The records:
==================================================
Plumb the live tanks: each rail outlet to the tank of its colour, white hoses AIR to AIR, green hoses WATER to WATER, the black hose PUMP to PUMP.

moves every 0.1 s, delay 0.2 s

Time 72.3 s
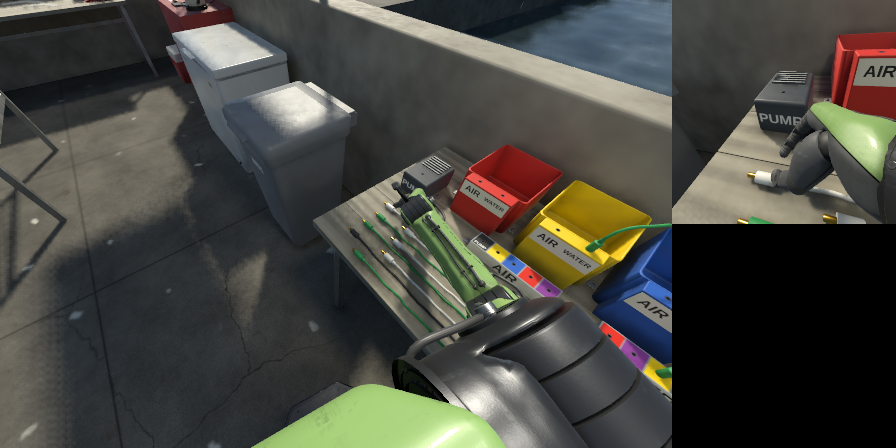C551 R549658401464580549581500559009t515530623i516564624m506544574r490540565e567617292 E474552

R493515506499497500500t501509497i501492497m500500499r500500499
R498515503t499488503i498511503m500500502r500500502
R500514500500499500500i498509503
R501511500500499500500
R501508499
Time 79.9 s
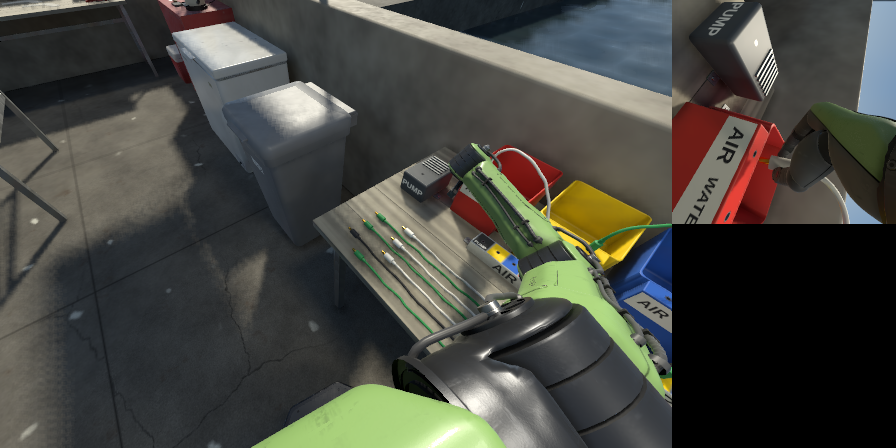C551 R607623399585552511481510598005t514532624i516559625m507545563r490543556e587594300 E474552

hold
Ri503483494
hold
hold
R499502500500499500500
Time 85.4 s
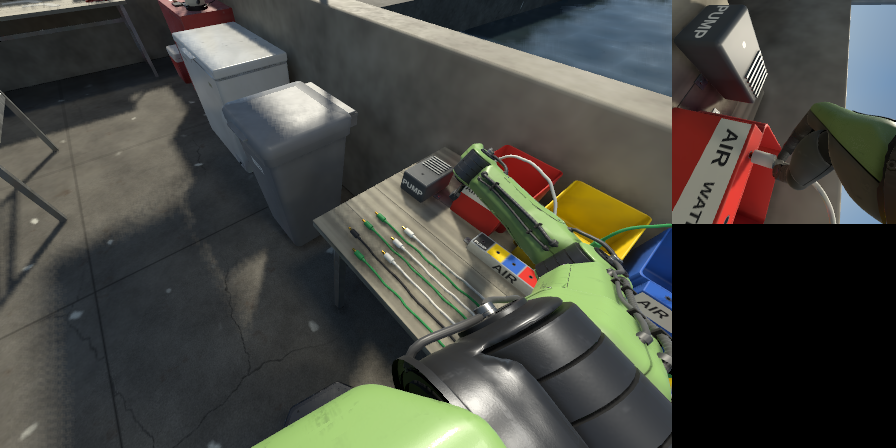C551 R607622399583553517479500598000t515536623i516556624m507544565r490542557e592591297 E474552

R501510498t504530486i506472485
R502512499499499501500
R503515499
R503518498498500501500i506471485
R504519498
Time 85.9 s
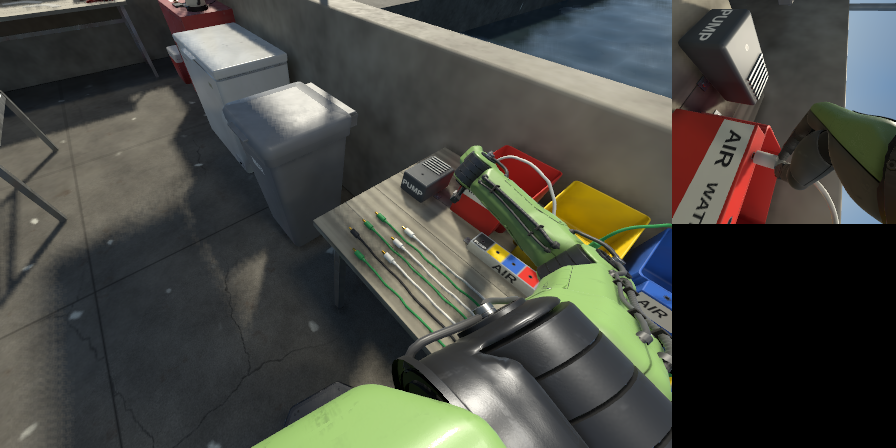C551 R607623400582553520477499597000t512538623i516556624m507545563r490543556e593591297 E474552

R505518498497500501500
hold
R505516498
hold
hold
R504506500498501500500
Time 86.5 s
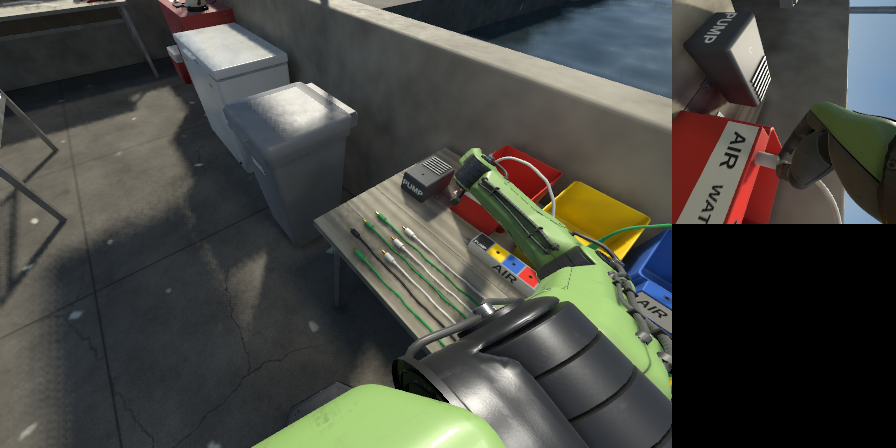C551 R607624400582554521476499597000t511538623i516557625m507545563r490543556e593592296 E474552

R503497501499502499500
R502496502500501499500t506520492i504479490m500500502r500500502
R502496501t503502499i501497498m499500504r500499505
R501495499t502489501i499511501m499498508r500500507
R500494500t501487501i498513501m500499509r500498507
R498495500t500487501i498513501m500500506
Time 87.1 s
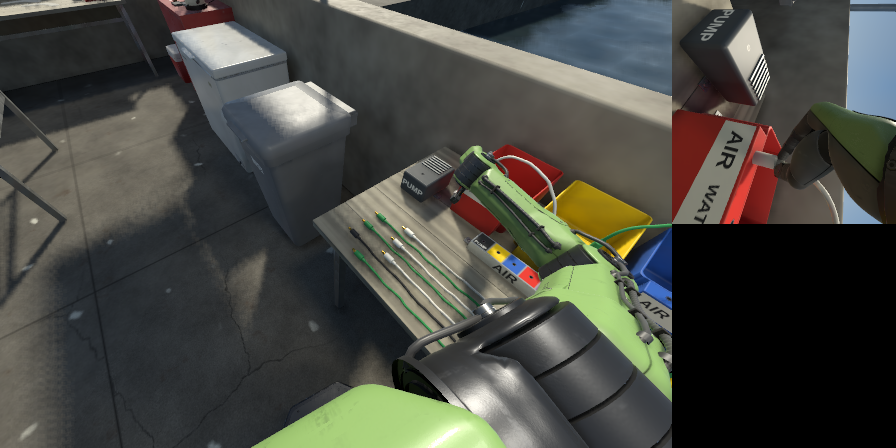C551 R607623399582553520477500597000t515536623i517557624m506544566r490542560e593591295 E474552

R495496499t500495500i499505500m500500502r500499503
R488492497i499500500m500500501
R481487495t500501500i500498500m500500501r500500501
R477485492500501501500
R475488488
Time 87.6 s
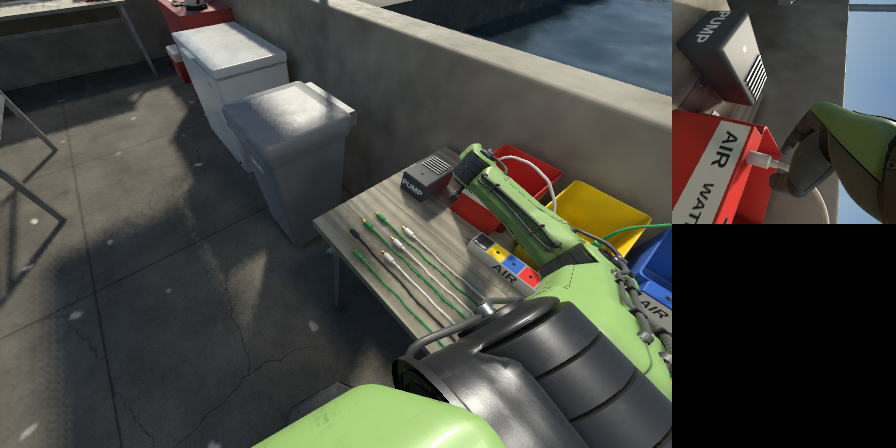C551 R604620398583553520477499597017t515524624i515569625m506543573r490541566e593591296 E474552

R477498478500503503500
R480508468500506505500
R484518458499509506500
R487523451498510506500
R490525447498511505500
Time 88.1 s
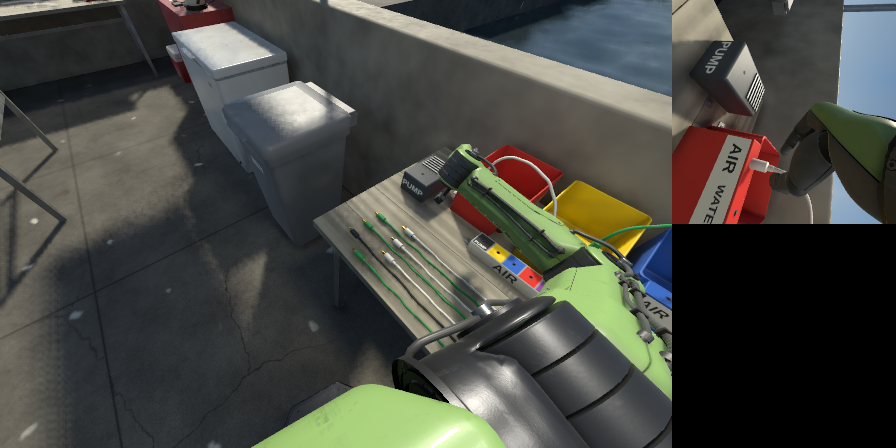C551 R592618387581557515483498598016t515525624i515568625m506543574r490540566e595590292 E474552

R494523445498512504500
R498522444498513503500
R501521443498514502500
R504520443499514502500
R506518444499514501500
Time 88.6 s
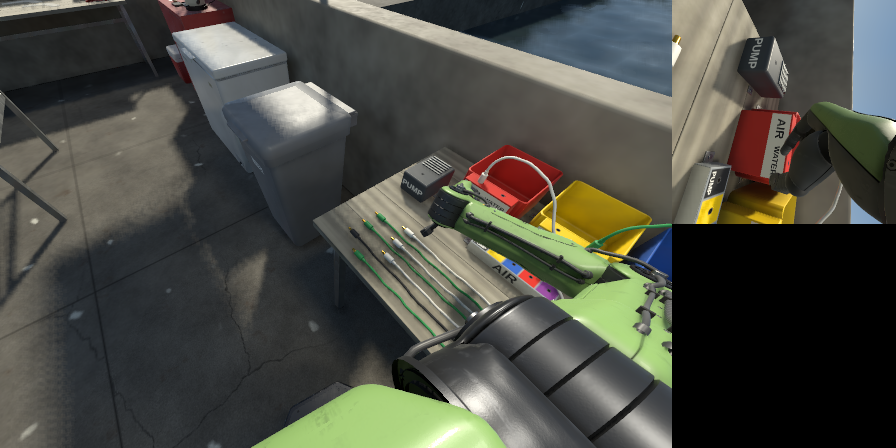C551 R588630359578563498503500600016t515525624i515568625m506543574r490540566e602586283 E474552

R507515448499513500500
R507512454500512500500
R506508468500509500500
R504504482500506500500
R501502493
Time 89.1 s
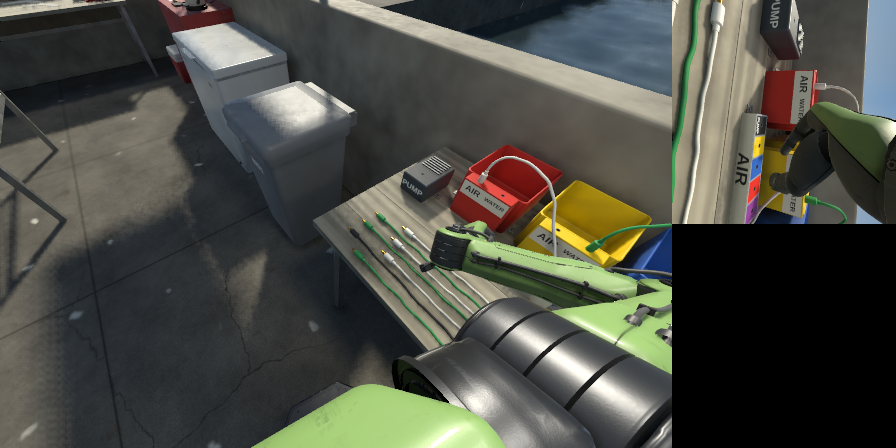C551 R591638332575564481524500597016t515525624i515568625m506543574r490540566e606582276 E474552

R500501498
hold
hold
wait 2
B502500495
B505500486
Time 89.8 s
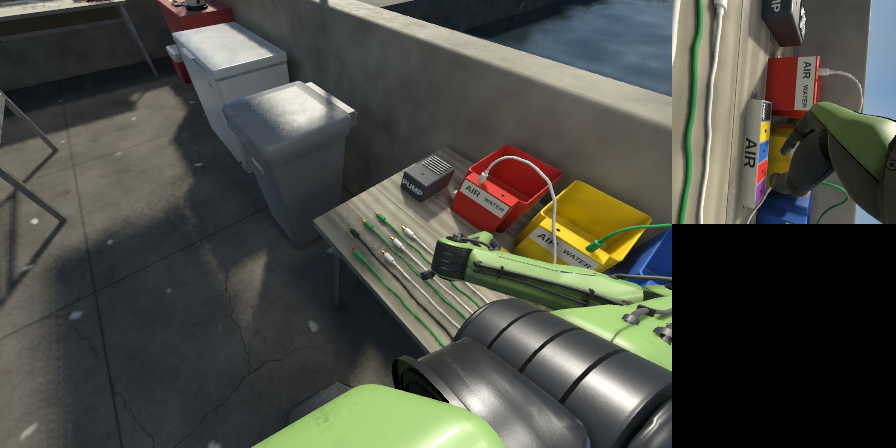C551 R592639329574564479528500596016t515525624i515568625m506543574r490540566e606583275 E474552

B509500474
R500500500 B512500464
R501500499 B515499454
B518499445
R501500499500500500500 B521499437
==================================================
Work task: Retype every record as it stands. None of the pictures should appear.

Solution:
Plumb the live tanks: each rail outlet to the tank of its colour, white hoses AIR to AIR, green hoses WATER to WATER, the black hose PUMP to PUMP.

moves every 0.1 s, delay 0.2 s

Time 72.3 s
C551 R549658401464580549581500559009t515530623i516564624m506544574r490540565e567617292 E474552

R493515506499497500500t501509497i501492497m500500499r500500499
R498515503t499488503i498511503m500500502r500500502
R500514500500499500500i498509503
R501511500500499500500
R501508499
Time 79.9 s
C551 R607623399585552511481510598005t514532624i516559625m507545563r490543556e587594300 E474552

hold
Ri503483494
hold
hold
R499502500500499500500
Time 85.4 s
C551 R607622399583553517479500598000t515536623i516556624m507544565r490542557e592591297 E474552

R501510498t504530486i506472485
R502512499499499501500
R503515499
R503518498498500501500i506471485
R504519498
Time 85.9 s
C551 R607623400582553520477499597000t512538623i516556624m507545563r490543556e593591297 E474552

R505518498497500501500
hold
R505516498
hold
hold
R504506500498501500500
Time 86.5 s
C551 R607624400582554521476499597000t511538623i516557625m507545563r490543556e593592296 E474552

R503497501499502499500
R502496502500501499500t506520492i504479490m500500502r500500502
R502496501t503502499i501497498m499500504r500499505
R501495499t502489501i499511501m499498508r500500507
R500494500t501487501i498513501m500499509r500498507
R498495500t500487501i498513501m500500506
Time 87.1 s
C551 R607623399582553520477500597000t515536623i517557624m506544566r490542560e593591295 E474552

R495496499t500495500i499505500m500500502r500499503
R488492497i499500500m500500501
R481487495t500501500i500498500m500500501r500500501
R477485492500501501500
R475488488
Time 87.6 s
C551 R604620398583553520477499597017t515524624i515569625m506543573r490541566e593591296 E474552

R477498478500503503500
R480508468500506505500
R484518458499509506500
R487523451498510506500
R490525447498511505500
Time 88.1 s
C551 R592618387581557515483498598016t515525624i515568625m506543574r490540566e595590292 E474552

R494523445498512504500
R498522444498513503500
R501521443498514502500
R504520443499514502500
R506518444499514501500
Time 88.6 s
C551 R588630359578563498503500600016t515525624i515568625m506543574r490540566e602586283 E474552

R507515448499513500500
R507512454500512500500
R506508468500509500500
R504504482500506500500
R501502493
Time 89.1 s
C551 R591638332575564481524500597016t515525624i515568625m506543574r490540566e606582276 E474552

R500501498
hold
hold
wait 2
B502500495
B505500486
Time 89.8 s
C551 R592639329574564479528500596016t515525624i515568625m506543574r490540566e606583275 E474552

B509500474
R500500500 B512500464
R501500499 B515499454
B518499445
R501500499500500500500 B521499437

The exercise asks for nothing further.